Peg Tyre and Matthew Philips report on the growing problem of suburban poverty:

Once prized as a leafy haven from the social ills of urban life, the suburbs are now grappling with a new outbreak of an old problem: poverty. Currently, 38 million Americans live below the poverty line, which the federal government defines as an annual income of $20,000 or less for a family of four. But for the first time in history, more of America’s poor are living in the suburbs than the cities—1.2 million more, according to a 2005 survey. “The suburbs have reached a tipping point,” says Brookings Institution analyst Alan Berube, who compiled the data. For example, five years ago, a Hunger Network food pantry in Bedford Heights, a struggling suburb of Cleveland, served 50 families a month. Now more than 700 families depend on it for food.

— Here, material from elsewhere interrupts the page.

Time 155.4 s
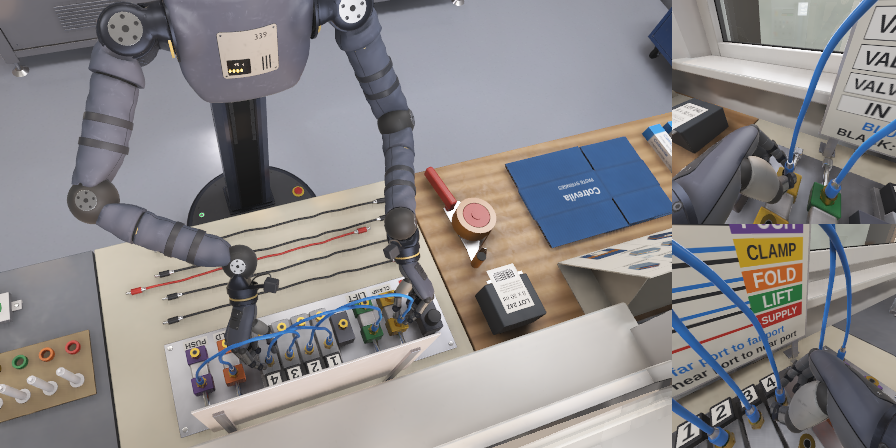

Suburban poverty can also be invisible. Poor people who live in the city tend to be concentrated in subsidized housing or in neighborhoods where the rent is low, which in turn attract retail businesses that target customers with low incomes. Poor suburbanites often live in the same ZIP codes as their affluent neighbors, shop at the same stores and send their children to the same public school. And if people don’t see themselves as poor, they often don’t seek the help they need.

Read entire Newsweek article.

Sadly, the official numbers underrate the problem. For example, take a single-parent making $21,000 a year and trying to support three kids with the substandard public school systems of lower-middle-class America; the government considers them above the poverty line.

Additionally, the majority of supposedly well-off working-class families live in debt.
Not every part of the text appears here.